WebCutter: A System for
Dynamic and Tailorable Site Mapping

Yoelle S. Maarek
Michal Jacovi, Menachem Shtalhaim
Sigalit Ur, Dror Zernik  
IBM Haifa Research Laboratory
MATAM, Haifa 31905, ISRAEL
yoelle@haifa.vnet.ibm.com

Israel Z. Ben Shaul  
Dept. of Electrical Engineering
Technion, Israel Institute of Technology
Haifa 32000, ISRAEL
issy@ee.technion.ac.il

Abstract

Conventional information discovery tools can be classified as being either search oriented or browse oriented. In the context of the Web, search-oriented tools employ text-analysis techniques to find Web documents based on user-specified queries, whereas browse-oriented ones employ site mapping and visualization techniques to allow users to navigate through the Web. This paper presents a unique approach that tightly integrates searching and browsing in a manner that improves both paradigms. When browsing is the primary task, it enables semantic content-based tailoring of Web maps in both the generation and the visualization phases. When search is the primary task, it enables one to contextualize the results by augmenting them with the documents' neighborhoods. The approach is embodied in WebCutter, a client-server system fully integrated with Web software. WebCutter consists of a map generator running off a standard Web server and a map visualization client implemented as a Java applet runnable from any standard Web browser and requiring no installation or external plug-in application. WebCutter is in beta stage and is in the process of being integrated into the Lotus Domino.Applications product line.

1. Introduction and Motivation

The incredible size of the Web, coupled with its inherent lack of structure both at the inter- and intra- document levels, introduces great challenges for information discovery. To provide assistance in this daunting task, several approaches and corresponding tools have been proposed, mostly revolving around the two basic discovery paradigms --- searching and browsing.

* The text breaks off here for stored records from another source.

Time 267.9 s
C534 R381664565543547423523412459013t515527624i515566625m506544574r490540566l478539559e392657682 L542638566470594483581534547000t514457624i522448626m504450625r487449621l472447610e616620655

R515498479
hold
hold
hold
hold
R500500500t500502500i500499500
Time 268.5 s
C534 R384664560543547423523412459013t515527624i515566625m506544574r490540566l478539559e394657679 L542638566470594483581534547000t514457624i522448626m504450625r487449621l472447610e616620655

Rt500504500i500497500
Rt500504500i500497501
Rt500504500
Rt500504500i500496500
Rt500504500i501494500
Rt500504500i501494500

The main limitation in most search engines and site mappers is that they are essentially search-only or browse-only, respectively. In other terms, they support one paradigm and effectively ignore the other. This approach introduces major scalability problems. At some point, information found by search engines becomes too big to be meaningful, due to the unrestricted global scope of the issued queries; and the generated maps tend to be too complicated due to lack of filtering or other content-based parametrization for both generation and visualization.

To address this limitation, several attempts were made to integrate browsing and searching. Some search engines, such as Yahoo, support search within a scope specified by a predefined browsing hierarchy. Other engines, such as WebGlimpse [Manber et al. 97], allow users to dynamically search the direct neighborhood of a visited page from within the Web browser. Other engines automatically create a browsing hierarchy from search results [Maarek 95], or at least a flat grouping for browsing, e.g., Excite.

Conversely, most site mapping tools provide primitive search facilities over the generated maps. Overall, however, most tools are either primarily search or primarily browse tools, with only simple cross-paradigm integration.

Our new approach, presented in this paper, does not make such a sharp distinction, and employs a tight and wide integration of searching and browsing, both in the underlying technology as well as in the overall purpose and functionality. The general idea is to integrate full-text search techniques inside the various functions of site mapping. This enables us to provide content-based tailoring of Web maps, not only in the visualization but also in the generation of the map itself. Moreover, the same tool can also serve for contextualized search, i.e., to find information along with its neighborhood, which may at times be as important as the found elements. So, depending on the user's goals, either browsing or searching or both can be employed. In short, our approach advocates the convergence of both paradigms in order to improve the overall support for information discovery.

The general approach of intertwining browsing and searching was embodied in the WebCutter system, presented in the rest of this paper. In Section 2, we outline the main concepts underlying WebCutter and its general functionality. In Section 3, we present WebCutter's unique and open architecture, which is by itself another important contribution of this work. Section 4 provides an operational view of WebCutter by walking through typical scenarios. Section 5 compares WebCutter to related work, and Section 6 summarizes the contributions of this paper.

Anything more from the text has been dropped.